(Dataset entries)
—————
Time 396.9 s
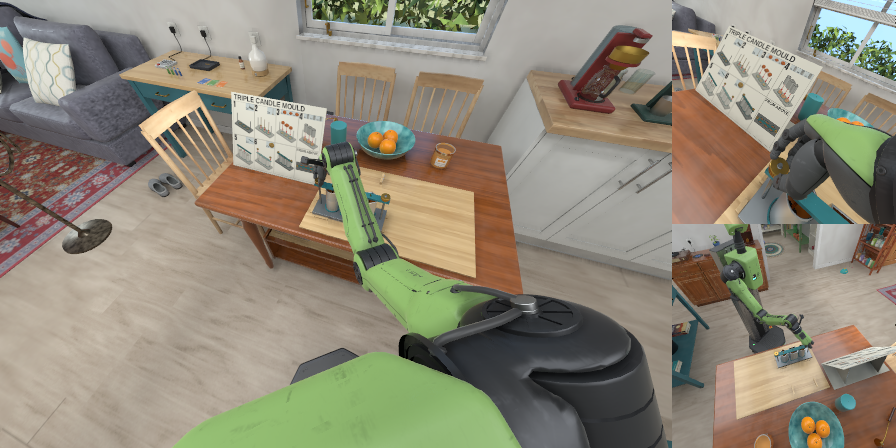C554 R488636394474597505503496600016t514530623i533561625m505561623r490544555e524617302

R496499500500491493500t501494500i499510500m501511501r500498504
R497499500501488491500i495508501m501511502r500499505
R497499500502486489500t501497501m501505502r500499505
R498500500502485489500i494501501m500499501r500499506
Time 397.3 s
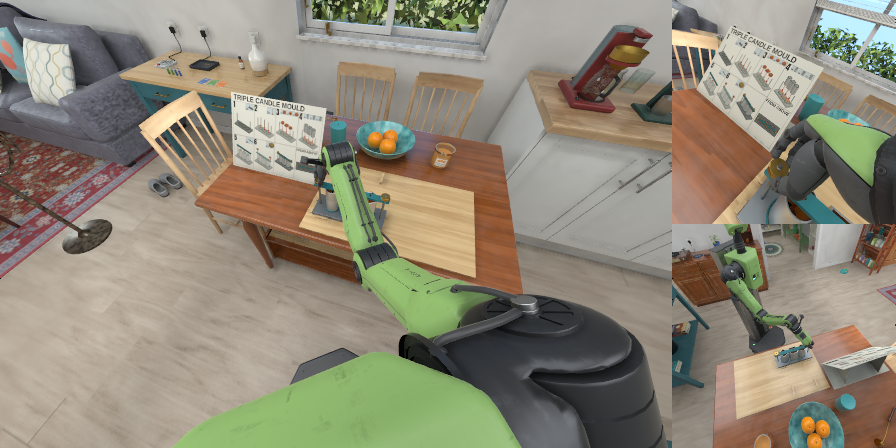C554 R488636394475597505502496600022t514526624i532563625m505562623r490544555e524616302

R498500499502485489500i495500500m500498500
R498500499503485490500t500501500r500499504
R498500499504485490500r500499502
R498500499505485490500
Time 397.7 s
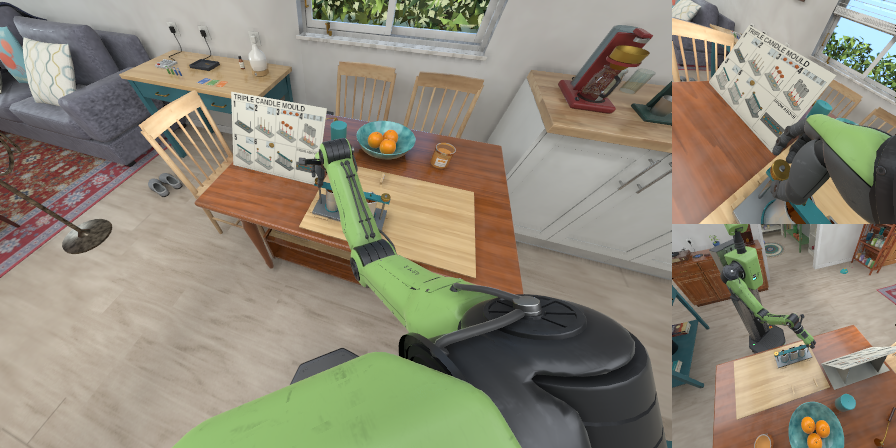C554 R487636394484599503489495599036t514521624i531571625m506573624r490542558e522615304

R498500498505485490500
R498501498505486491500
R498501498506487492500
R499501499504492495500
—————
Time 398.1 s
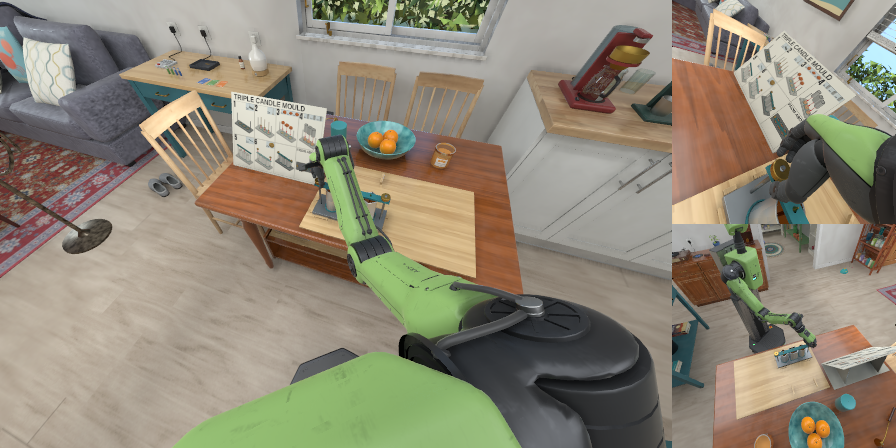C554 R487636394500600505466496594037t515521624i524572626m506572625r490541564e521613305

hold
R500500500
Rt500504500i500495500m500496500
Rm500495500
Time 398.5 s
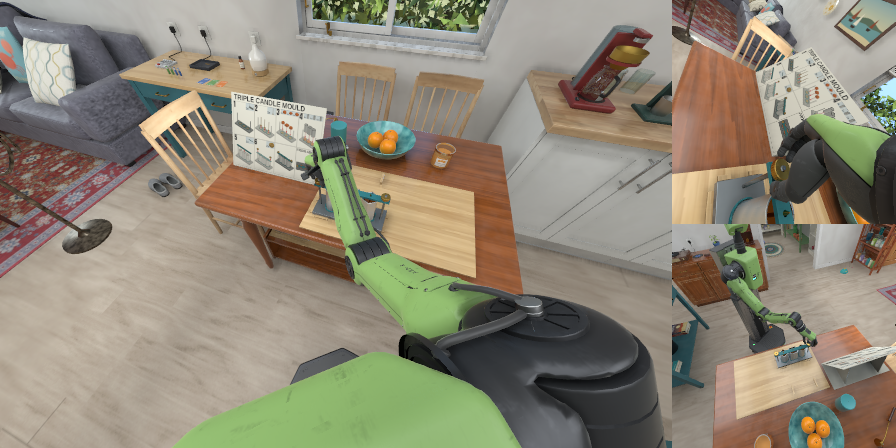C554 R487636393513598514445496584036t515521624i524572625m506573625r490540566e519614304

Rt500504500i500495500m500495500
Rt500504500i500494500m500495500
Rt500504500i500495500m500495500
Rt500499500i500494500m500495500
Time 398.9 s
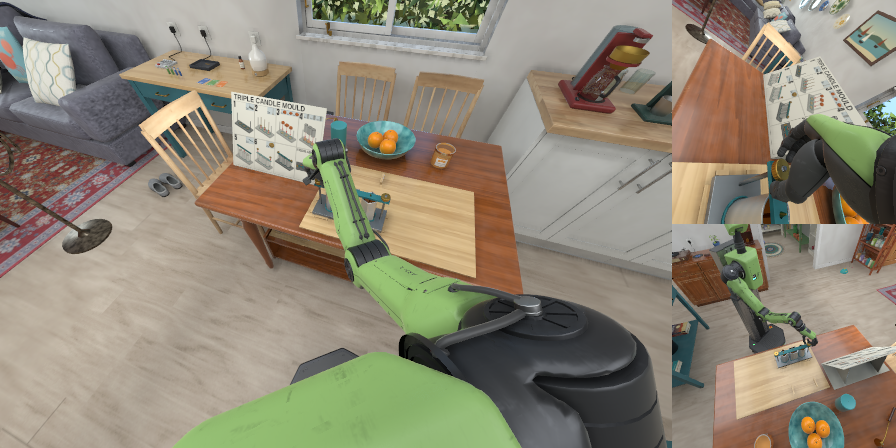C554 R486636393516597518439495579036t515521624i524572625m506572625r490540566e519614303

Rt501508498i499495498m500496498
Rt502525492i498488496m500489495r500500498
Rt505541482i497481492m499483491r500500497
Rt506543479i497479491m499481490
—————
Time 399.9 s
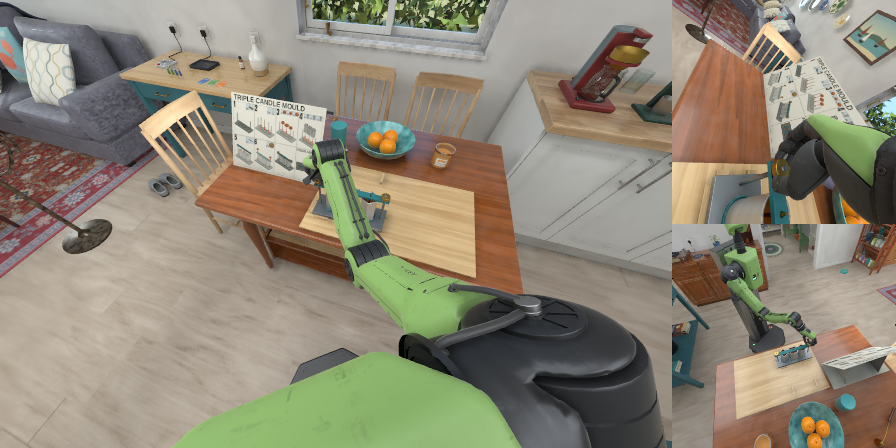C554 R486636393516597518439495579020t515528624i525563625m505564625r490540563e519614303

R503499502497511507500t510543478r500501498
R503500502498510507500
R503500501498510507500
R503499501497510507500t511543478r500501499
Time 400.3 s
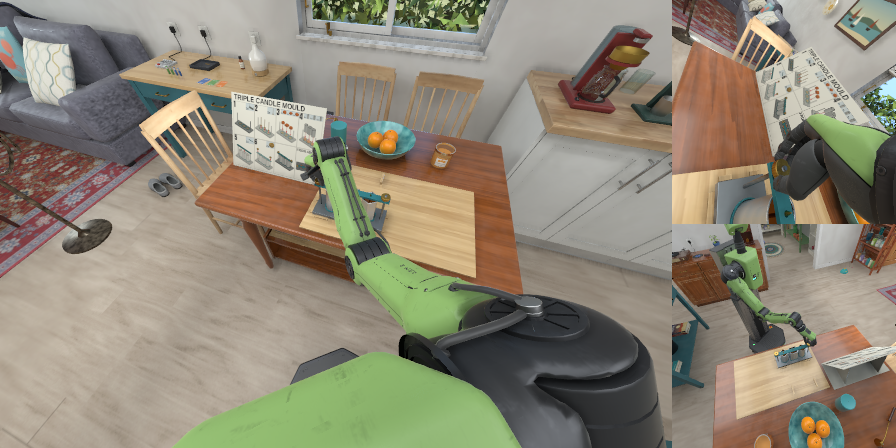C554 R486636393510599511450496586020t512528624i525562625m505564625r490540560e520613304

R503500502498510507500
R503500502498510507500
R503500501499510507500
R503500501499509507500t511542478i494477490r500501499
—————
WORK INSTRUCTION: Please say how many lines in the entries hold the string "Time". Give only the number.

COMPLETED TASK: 8